The Crow

A lone jungle crow in a copse of larch trees loosed a resonant caw, somehow embellishing the silence that followed the ringing of the temple’s gong. I breathed quietly, studying the shadows. It was going be dark in an hour. I had to get this over with and find shelter, fast.

“Let’s go!” I screamed, hunched over the barrel of the Mossberg.

Nothing. The bird called out again. I squinted at the treetops. It was perched on the highest branch of the tallest larch, swaying in the gentle wind. He cocked his head and danced a little two-step jig. Cau-cau-cau, it said.

I waved the barrel of the shotgun at it and sneered. “Fuckoff fuckoff fuckoff,” I said, mocking his a throaty, hollow voice.

Cau-cau, it retorted.

I shook my head, walking past the shamoji world headquarters. Next door I found a little pastry shop. I stuck my nose in the door.

“Bring out your dead,” I said in a sing-song voice.

No response. A tray of not so fresh mitarashi dango was lying on the counter. I licked my lips. I shrugged and plucked one of the sweet, sticky balls of dough off its wooden skewer. I checked the room for zombies again, then popped it in my mouth.

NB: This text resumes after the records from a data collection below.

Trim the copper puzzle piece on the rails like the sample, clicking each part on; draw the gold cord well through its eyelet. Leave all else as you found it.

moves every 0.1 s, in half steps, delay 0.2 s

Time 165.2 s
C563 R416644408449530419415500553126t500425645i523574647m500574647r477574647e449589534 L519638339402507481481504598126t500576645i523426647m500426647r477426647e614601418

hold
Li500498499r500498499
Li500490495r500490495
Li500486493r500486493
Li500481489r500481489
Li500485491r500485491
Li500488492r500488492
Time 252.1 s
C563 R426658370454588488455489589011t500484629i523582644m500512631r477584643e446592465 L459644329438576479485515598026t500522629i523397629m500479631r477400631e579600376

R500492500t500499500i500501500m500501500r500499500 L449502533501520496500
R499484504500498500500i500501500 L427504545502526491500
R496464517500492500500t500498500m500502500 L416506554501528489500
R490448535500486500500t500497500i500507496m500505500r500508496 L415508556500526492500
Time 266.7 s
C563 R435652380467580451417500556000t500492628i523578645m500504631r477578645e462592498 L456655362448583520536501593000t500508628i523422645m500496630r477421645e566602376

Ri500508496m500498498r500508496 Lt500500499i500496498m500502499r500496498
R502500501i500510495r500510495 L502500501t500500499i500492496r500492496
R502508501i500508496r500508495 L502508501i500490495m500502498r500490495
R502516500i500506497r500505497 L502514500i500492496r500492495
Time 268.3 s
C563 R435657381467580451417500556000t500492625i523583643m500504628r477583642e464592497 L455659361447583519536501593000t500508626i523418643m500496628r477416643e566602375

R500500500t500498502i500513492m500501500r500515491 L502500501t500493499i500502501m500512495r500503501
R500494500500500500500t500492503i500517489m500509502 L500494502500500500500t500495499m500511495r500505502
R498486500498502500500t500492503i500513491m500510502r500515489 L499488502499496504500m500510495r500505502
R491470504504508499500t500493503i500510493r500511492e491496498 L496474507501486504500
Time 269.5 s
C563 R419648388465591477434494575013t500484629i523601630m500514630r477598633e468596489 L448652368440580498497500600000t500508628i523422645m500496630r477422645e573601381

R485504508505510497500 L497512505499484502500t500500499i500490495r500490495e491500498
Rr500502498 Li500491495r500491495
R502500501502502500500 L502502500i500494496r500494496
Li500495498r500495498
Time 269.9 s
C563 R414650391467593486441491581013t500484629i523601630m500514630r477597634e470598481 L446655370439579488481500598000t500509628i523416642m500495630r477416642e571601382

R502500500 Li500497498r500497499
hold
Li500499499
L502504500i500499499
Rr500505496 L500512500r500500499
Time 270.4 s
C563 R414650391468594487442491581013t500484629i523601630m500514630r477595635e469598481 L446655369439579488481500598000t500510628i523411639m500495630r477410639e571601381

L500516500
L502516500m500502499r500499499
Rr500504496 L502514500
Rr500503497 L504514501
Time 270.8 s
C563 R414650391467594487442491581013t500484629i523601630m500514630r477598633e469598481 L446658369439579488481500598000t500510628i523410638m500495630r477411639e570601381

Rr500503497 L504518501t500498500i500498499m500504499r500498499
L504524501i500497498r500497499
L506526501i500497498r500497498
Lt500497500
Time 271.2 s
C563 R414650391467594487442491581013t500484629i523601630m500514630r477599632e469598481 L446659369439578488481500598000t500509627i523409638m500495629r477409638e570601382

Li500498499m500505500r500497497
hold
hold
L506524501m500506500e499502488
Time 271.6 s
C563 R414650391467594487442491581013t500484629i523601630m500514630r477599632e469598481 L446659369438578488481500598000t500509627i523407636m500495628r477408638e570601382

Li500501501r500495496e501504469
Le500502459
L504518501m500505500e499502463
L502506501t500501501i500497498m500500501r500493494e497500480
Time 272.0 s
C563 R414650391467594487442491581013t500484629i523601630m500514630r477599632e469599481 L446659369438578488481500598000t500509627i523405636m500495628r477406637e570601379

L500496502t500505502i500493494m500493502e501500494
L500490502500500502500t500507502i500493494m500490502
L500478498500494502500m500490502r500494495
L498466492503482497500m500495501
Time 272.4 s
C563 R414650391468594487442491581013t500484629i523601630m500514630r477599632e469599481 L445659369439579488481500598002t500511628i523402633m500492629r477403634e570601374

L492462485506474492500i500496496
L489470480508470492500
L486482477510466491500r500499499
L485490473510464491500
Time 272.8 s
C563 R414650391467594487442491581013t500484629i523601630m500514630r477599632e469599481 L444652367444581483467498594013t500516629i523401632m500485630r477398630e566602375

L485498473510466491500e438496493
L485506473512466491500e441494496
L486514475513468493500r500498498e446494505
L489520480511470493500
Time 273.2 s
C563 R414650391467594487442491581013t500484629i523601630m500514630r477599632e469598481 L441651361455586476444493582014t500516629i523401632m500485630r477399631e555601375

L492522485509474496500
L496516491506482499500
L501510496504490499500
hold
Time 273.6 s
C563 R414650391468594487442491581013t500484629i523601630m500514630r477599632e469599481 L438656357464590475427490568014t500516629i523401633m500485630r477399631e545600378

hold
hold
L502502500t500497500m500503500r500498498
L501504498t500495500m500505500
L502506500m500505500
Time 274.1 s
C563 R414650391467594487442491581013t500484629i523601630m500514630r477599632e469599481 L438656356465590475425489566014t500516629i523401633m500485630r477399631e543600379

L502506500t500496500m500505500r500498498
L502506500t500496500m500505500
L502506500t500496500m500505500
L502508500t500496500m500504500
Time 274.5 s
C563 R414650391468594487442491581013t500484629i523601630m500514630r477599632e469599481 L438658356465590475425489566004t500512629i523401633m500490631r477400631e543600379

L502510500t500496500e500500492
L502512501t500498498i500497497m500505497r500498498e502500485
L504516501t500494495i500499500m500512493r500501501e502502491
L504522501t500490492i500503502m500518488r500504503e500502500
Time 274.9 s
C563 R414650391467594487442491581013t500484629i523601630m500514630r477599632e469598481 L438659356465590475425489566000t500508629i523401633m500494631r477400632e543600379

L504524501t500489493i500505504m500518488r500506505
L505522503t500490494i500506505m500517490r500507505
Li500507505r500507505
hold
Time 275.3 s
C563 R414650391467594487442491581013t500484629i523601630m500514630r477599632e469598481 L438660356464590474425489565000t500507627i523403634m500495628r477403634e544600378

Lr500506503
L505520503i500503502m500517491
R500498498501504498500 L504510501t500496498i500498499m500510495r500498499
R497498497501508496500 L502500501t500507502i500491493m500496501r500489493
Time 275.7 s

“Hrm, not bad,” I said aloud. “A little tough, but palatable. Definitely palatable.”

After another quick glance over my shoulder, I set the Mossberg on the counter and grabbed a couple of skewers. It’d been a while since I ate. The last thing I had was some fucking root from somewhere in the middle of the forest. I filled my mouth with the pastries faster than I could swallow them, then shuffled over to a refrigerator and snatched a cold bottle of green tea.

Cau-cau-cau, the crow called from outside.

“Shuffup,” I said, my mouth packed with the sweet dough. I upended the bottle and drank.

Cau-cau!

“Ugh,” I garbled, gulping the tea. Once my mouth was clear I walked outside and lobbed the half-empty bottle of tea at the crow. “Shut yer beak!” I yelled. The bottle sailed wide of his perch, then vanished into a field of rice with a thump. The crow chattered in response.

“Hilarious,” I said. I looked around for something else to throw.

Cau! Cau! it screeched.

“Yeah, yeah, ” I said, scooping up a handful of gravel.

Cau! Cau! Cau! Cau! Cau! Cau! Cau! Cau! the crow bellowed.

“What the fuck is wrong with—”

Suddenly I felt a breath of hot air on my neck and smelled the stench of putrid flesh wafting from behind. Uh oh.

I spun around. There, towering over me was a giant, bloodied stump of a man, larger than any Japanese I’d ever seen. His flesh hung in ribbons from his waist. Clumps of oatmeal-like fat peeked through his numerous wounds. He wore nothing, save a swath of thick, blood-stained underwear. Like a giant diaper. Like something a fucking sumo wrestler would wear.

“Oh crap,” I said weakly.

I shifted my gaze past the sumo zombie to the countertop in the pastry shop where my Mossberg was resting. Idiot.

The crow called out: Cau! Cau! Cau!

I scowled at the bird. “Shut up you fu—”

Something eclipsed the sun. I saw a flash of light, my jaw bobbled, and the little Japanese town rolled sideways.